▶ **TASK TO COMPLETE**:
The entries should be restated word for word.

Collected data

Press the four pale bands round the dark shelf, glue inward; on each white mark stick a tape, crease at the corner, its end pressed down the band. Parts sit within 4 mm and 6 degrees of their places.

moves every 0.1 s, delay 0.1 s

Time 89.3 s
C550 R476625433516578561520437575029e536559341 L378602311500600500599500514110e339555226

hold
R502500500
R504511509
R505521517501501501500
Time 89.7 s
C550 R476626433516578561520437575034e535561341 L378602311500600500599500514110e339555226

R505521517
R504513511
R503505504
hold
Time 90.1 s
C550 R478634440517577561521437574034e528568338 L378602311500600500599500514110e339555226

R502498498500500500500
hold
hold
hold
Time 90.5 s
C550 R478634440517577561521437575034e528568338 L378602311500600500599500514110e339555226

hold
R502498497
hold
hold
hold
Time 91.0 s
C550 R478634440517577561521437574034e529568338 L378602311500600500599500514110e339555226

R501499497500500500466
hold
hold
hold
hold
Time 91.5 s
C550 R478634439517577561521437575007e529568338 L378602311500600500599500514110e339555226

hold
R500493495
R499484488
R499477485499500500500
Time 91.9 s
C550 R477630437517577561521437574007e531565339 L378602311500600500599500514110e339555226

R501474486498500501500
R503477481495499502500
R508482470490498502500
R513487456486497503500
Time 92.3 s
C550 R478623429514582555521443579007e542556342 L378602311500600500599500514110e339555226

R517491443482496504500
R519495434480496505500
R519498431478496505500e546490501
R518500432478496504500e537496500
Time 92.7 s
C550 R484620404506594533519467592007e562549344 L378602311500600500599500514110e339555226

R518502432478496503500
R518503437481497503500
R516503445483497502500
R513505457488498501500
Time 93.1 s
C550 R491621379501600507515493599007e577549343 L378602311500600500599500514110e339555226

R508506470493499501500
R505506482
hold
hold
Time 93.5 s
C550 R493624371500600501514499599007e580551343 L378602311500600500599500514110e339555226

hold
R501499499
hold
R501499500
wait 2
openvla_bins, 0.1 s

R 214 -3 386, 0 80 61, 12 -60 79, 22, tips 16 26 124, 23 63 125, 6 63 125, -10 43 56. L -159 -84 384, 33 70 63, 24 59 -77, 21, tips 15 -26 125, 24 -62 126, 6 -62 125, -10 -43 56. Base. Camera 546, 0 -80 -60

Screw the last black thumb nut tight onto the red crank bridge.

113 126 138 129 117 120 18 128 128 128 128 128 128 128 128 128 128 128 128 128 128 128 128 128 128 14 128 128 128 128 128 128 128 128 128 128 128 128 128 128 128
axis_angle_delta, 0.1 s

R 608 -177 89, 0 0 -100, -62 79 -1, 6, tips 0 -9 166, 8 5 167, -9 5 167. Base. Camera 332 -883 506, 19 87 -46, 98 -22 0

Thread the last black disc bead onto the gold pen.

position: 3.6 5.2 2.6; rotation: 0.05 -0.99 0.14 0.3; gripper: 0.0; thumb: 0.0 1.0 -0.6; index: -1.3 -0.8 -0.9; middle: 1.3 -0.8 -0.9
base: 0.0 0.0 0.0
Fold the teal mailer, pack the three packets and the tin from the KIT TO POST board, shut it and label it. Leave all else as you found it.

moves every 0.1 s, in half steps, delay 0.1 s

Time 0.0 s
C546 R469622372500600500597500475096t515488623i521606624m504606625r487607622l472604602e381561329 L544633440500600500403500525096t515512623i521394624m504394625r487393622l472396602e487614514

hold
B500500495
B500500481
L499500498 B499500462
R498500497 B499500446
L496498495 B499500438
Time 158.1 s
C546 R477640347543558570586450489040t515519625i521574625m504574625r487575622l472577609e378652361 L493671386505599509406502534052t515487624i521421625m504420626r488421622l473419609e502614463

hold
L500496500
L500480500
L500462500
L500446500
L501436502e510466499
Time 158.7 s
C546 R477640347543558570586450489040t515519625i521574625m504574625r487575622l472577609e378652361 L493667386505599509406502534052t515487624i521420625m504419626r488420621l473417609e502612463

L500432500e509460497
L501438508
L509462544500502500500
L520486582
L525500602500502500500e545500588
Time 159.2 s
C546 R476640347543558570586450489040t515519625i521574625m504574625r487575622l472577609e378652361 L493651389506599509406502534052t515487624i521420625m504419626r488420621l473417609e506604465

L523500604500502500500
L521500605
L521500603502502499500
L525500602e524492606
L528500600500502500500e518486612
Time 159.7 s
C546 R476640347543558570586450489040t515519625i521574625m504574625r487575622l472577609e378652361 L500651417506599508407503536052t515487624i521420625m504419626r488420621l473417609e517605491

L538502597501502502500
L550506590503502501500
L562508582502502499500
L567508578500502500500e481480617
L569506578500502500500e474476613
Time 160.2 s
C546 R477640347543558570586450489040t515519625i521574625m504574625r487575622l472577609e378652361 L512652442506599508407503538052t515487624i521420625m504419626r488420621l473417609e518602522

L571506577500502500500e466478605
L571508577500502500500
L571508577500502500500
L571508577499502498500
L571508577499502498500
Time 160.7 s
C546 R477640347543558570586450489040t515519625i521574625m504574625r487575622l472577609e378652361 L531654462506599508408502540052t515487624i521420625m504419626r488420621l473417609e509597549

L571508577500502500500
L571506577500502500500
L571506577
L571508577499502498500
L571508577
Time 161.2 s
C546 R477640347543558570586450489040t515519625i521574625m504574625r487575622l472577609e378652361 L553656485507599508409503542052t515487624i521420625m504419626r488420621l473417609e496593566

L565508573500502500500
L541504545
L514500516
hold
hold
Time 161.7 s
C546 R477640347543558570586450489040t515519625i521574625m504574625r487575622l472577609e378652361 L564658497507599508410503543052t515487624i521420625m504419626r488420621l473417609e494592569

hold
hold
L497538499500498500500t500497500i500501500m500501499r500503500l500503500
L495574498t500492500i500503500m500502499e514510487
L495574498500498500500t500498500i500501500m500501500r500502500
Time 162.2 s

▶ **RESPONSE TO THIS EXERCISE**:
Press the four pale bands round the dark shelf, glue inward; on each white mark stick a tape, crease at the corner, its end pressed down the band. Parts sit within 4 mm and 6 degrees of their places.

moves every 0.1 s, delay 0.1 s

Time 89.3 s
C550 R476625433516578561520437575029e536559341 L378602311500600500599500514110e339555226

hold
R502500500
R504511509
R505521517501501501500
Time 89.7 s
C550 R476626433516578561520437575034e535561341 L378602311500600500599500514110e339555226

R505521517
R504513511
R503505504
hold
Time 90.1 s
C550 R478634440517577561521437574034e528568338 L378602311500600500599500514110e339555226

R502498498500500500500
hold
hold
hold
Time 90.5 s
C550 R478634440517577561521437575034e528568338 L378602311500600500599500514110e339555226

hold
R502498497
hold
hold
hold
Time 91.0 s
C550 R478634440517577561521437574034e529568338 L378602311500600500599500514110e339555226

R501499497500500500466
hold
hold
hold
hold
Time 91.5 s
C550 R478634439517577561521437575007e529568338 L378602311500600500599500514110e339555226

hold
R500493495
R499484488
R499477485499500500500
Time 91.9 s
C550 R477630437517577561521437574007e531565339 L378602311500600500599500514110e339555226

R501474486498500501500
R503477481495499502500
R508482470490498502500
R513487456486497503500
Time 92.3 s
C550 R478623429514582555521443579007e542556342 L378602311500600500599500514110e339555226

R517491443482496504500
R519495434480496505500
R519498431478496505500e546490501
R518500432478496504500e537496500
Time 92.7 s
C550 R484620404506594533519467592007e562549344 L378602311500600500599500514110e339555226

R518502432478496503500
R518503437481497503500
R516503445483497502500
R513505457488498501500
Time 93.1 s
C550 R491621379501600507515493599007e577549343 L378602311500600500599500514110e339555226

R508506470493499501500
R505506482
hold
hold
Time 93.5 s
C550 R493624371500600501514499599007e580551343 L378602311500600500599500514110e339555226

hold
R501499499
hold
R501499500
wait 2
openvla_bins, 0.1 s

R 214 -3 386, 0 80 61, 12 -60 79, 22, tips 16 26 124, 23 63 125, 6 63 125, -10 43 56. L -159 -84 384, 33 70 63, 24 59 -77, 21, tips 15 -26 125, 24 -62 126, 6 -62 125, -10 -43 56. Base. Camera 546, 0 -80 -60

Screw the last black thumb nut tight onto the red crank bridge.

113 126 138 129 117 120 18 128 128 128 128 128 128 128 128 128 128 128 128 128 128 128 128 128 128 14 128 128 128 128 128 128 128 128 128 128 128 128 128 128 128
axis_angle_delta, 0.1 s

R 608 -177 89, 0 0 -100, -62 79 -1, 6, tips 0 -9 166, 8 5 167, -9 5 167. Base. Camera 332 -883 506, 19 87 -46, 98 -22 0

Thread the last black disc bead onto the gold pen.

position: 3.6 5.2 2.6; rotation: 0.05 -0.99 0.14 0.3; gripper: 0.0; thumb: 0.0 1.0 -0.6; index: -1.3 -0.8 -0.9; middle: 1.3 -0.8 -0.9
base: 0.0 0.0 0.0
Fold the teal mailer, pack the three packets and the tin from the KIT TO POST board, shut it and label it. Leave all else as you found it.

moves every 0.1 s, in half steps, delay 0.1 s

Time 0.0 s
C546 R469622372500600500597500475096t515488623i521606624m504606625r487607622l472604602e381561329 L544633440500600500403500525096t515512623i521394624m504394625r487393622l472396602e487614514

hold
B500500495
B500500481
L499500498 B499500462
R498500497 B499500446
L496498495 B499500438
Time 158.1 s
C546 R477640347543558570586450489040t515519625i521574625m504574625r487575622l472577609e378652361 L493671386505599509406502534052t515487624i521421625m504420626r488421622l473419609e502614463

hold
L500496500
L500480500
L500462500
L500446500
L501436502e510466499
Time 158.7 s
C546 R477640347543558570586450489040t515519625i521574625m504574625r487575622l472577609e378652361 L493667386505599509406502534052t515487624i521420625m504419626r488420621l473417609e502612463

L500432500e509460497
L501438508
L509462544500502500500
L520486582
L525500602500502500500e545500588
Time 159.2 s
C546 R476640347543558570586450489040t515519625i521574625m504574625r487575622l472577609e378652361 L493651389506599509406502534052t515487624i521420625m504419626r488420621l473417609e506604465

L523500604500502500500
L521500605
L521500603502502499500
L525500602e524492606
L528500600500502500500e518486612
Time 159.7 s
C546 R476640347543558570586450489040t515519625i521574625m504574625r487575622l472577609e378652361 L500651417506599508407503536052t515487624i521420625m504419626r488420621l473417609e517605491

L538502597501502502500
L550506590503502501500
L562508582502502499500
L567508578500502500500e481480617
L569506578500502500500e474476613
Time 160.2 s
C546 R477640347543558570586450489040t515519625i521574625m504574625r487575622l472577609e378652361 L512652442506599508407503538052t515487624i521420625m504419626r488420621l473417609e518602522

L571506577500502500500e466478605
L571508577500502500500
L571508577500502500500
L571508577499502498500
L571508577499502498500
Time 160.7 s
C546 R477640347543558570586450489040t515519625i521574625m504574625r487575622l472577609e378652361 L531654462506599508408502540052t515487624i521420625m504419626r488420621l473417609e509597549

L571508577500502500500
L571506577500502500500
L571506577
L571508577499502498500
L571508577
Time 161.2 s
C546 R477640347543558570586450489040t515519625i521574625m504574625r487575622l472577609e378652361 L553656485507599508409503542052t515487624i521420625m504419626r488420621l473417609e496593566

L565508573500502500500
L541504545
L514500516
hold
hold
Time 161.7 s
C546 R477640347543558570586450489040t515519625i521574625m504574625r487575622l472577609e378652361 L564658497507599508410503543052t515487624i521420625m504419626r488420621l473417609e494592569

hold
hold
L497538499500498500500t500497500i500501500m500501499r500503500l500503500
L495574498t500492500i500503500m500502499e514510487
L495574498500498500500t500498500i500501500m500501500r500502500
Time 162.2 s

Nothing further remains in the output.